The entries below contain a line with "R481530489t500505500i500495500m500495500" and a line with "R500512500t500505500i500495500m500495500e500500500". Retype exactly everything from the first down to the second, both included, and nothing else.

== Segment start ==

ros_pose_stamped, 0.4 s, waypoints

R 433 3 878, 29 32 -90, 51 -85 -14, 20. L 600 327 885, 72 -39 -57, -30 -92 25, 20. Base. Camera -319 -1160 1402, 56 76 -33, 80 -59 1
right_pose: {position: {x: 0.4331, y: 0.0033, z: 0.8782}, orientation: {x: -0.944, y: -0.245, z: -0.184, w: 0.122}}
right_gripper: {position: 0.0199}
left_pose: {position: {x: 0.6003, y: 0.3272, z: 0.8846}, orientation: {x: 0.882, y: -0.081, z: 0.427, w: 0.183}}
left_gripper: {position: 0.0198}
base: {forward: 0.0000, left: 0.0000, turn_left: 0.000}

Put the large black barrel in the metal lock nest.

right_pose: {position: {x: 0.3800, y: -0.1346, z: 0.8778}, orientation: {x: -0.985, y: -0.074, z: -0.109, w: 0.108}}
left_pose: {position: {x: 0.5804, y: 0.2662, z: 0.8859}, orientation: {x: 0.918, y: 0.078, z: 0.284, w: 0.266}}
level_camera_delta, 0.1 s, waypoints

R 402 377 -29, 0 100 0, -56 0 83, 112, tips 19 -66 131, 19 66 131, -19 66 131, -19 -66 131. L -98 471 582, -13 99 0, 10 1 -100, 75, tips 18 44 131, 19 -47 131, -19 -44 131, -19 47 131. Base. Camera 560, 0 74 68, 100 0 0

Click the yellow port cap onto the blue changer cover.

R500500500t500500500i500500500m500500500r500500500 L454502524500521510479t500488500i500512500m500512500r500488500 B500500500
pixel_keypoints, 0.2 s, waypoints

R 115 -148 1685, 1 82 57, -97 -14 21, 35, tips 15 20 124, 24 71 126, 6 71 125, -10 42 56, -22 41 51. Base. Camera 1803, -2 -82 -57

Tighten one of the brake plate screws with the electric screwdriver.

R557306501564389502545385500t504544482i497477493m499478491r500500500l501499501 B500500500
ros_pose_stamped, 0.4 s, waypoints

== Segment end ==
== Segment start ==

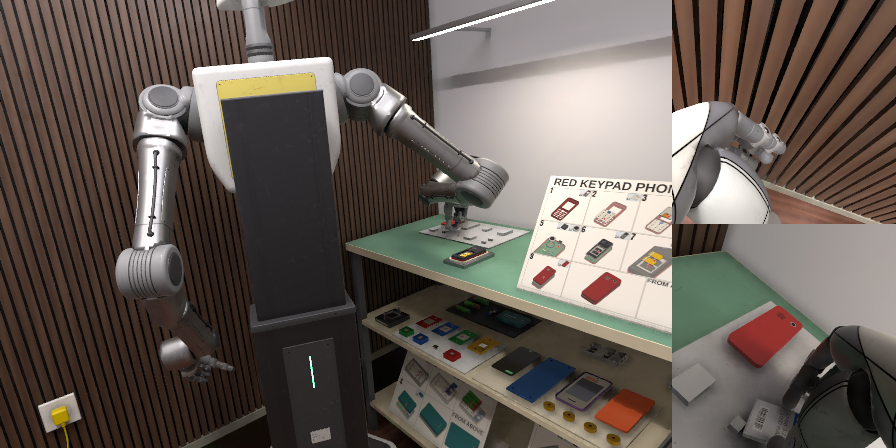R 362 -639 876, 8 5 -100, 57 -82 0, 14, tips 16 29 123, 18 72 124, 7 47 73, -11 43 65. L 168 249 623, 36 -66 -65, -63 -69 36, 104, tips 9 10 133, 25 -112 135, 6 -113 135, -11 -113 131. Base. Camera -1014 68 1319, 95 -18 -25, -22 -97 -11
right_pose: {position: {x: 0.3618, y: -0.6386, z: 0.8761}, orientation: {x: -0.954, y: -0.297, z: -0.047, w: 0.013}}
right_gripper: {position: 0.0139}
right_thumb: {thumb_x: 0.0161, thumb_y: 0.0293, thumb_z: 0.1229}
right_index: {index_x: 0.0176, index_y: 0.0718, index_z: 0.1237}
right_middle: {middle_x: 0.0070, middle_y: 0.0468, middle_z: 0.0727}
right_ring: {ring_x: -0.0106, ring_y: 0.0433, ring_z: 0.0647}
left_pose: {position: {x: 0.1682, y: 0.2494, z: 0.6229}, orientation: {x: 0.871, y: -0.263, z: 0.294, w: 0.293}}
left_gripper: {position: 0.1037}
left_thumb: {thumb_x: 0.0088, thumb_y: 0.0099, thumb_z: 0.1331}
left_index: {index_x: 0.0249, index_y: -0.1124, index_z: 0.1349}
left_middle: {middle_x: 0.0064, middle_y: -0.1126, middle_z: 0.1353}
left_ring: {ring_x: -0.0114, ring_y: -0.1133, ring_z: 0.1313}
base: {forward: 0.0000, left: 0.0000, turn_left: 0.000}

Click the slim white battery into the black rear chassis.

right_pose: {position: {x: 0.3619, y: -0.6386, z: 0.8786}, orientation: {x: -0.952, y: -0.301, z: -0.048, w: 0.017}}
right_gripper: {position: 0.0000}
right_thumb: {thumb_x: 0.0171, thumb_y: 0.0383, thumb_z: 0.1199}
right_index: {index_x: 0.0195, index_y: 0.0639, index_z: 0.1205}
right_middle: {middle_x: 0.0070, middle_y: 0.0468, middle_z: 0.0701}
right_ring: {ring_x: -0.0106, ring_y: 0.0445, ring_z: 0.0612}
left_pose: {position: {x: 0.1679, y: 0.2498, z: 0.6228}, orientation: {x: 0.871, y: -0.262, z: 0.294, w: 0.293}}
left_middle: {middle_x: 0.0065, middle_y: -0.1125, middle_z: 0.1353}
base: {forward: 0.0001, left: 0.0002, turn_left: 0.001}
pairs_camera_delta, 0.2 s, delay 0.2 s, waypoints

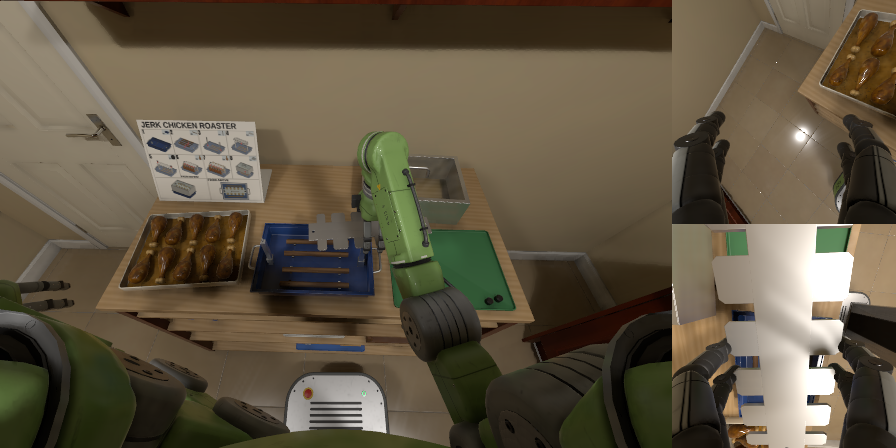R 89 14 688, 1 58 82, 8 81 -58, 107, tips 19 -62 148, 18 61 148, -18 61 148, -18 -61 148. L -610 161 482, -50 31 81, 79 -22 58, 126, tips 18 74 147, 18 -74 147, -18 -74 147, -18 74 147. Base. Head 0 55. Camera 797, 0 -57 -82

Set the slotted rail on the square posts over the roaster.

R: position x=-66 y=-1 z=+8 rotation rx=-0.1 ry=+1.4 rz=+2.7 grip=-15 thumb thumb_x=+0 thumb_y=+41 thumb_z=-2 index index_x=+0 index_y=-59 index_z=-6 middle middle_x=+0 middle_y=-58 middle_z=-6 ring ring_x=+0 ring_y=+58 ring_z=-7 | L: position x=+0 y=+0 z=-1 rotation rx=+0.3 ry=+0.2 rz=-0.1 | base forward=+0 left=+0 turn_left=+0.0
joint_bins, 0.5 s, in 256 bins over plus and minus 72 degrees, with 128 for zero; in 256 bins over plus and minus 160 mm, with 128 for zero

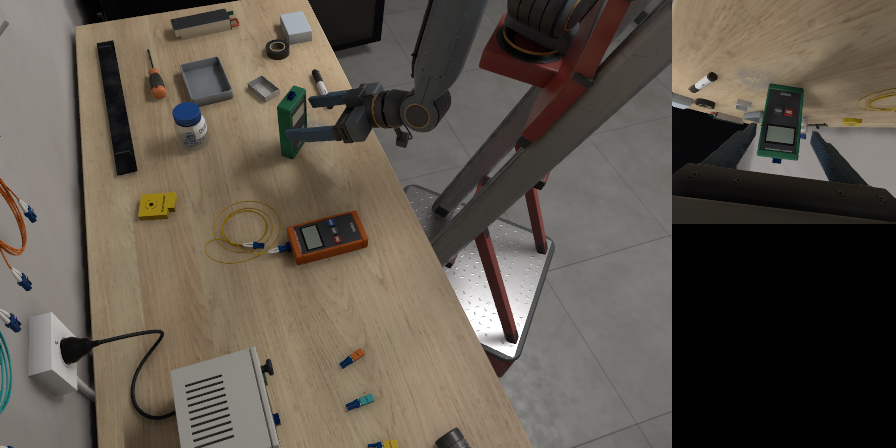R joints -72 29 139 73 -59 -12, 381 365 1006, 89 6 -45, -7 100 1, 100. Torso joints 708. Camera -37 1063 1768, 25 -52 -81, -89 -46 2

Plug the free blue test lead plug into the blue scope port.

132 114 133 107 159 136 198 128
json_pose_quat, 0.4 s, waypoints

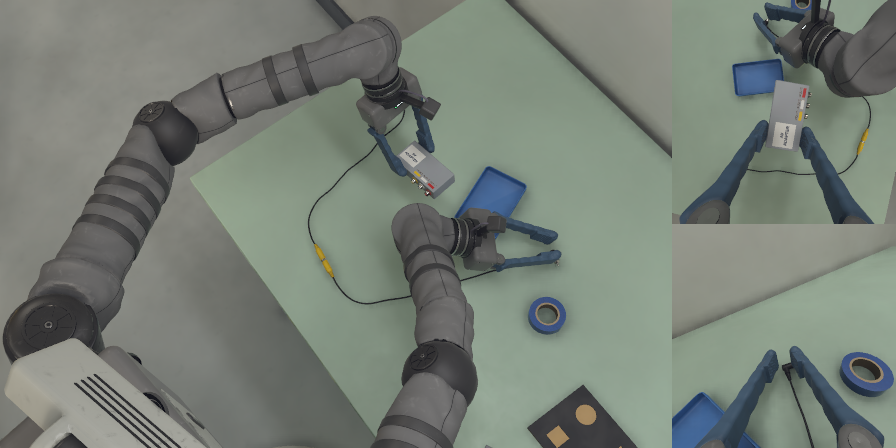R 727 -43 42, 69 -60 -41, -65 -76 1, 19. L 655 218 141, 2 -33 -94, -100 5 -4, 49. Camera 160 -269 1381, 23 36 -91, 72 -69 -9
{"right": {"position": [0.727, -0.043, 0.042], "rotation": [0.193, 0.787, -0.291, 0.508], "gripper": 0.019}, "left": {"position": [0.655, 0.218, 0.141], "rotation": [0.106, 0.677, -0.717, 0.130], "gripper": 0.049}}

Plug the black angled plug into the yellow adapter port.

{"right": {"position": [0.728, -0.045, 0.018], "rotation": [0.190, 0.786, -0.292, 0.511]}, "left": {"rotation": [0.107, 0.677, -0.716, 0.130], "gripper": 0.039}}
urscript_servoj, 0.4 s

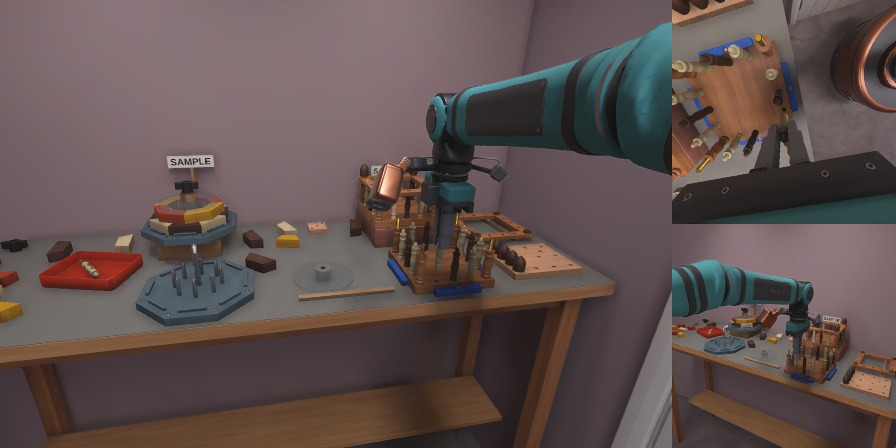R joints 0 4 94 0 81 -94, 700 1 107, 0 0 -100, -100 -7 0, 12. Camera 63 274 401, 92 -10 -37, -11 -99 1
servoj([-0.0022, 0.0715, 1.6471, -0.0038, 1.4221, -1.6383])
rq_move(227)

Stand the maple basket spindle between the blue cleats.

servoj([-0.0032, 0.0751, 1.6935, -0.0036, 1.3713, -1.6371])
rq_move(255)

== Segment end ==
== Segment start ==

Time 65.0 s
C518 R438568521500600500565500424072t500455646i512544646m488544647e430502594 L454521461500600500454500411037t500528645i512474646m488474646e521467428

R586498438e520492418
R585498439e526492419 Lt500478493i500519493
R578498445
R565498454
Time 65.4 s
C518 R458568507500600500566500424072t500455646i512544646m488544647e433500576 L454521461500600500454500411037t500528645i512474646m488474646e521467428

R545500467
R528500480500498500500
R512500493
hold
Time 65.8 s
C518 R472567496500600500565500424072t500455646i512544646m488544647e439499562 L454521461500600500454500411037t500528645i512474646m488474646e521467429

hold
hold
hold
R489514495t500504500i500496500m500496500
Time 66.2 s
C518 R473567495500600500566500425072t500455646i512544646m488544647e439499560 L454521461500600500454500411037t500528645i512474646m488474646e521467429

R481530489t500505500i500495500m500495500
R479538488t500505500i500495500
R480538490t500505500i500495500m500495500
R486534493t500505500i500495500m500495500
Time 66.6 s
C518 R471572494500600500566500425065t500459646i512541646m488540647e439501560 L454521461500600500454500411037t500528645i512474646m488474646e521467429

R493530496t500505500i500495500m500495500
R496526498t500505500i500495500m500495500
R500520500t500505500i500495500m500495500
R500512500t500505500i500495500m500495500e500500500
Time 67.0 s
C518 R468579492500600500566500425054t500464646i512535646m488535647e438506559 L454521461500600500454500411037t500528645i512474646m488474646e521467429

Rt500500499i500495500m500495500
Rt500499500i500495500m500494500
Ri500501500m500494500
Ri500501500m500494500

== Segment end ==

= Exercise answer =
R481530489t500505500i500495500m500495500
R479538488t500505500i500495500
R480538490t500505500i500495500m500495500
R486534493t500505500i500495500m500495500
Time 66.6 s
C518 R471572494500600500566500425065t500459646i512541646m488540647e439501560 L454521461500600500454500411037t500528645i512474646m488474646e521467429

R493530496t500505500i500495500m500495500
R496526498t500505500i500495500m500495500
R500520500t500505500i500495500m500495500
R500512500t500505500i500495500m500495500e500500500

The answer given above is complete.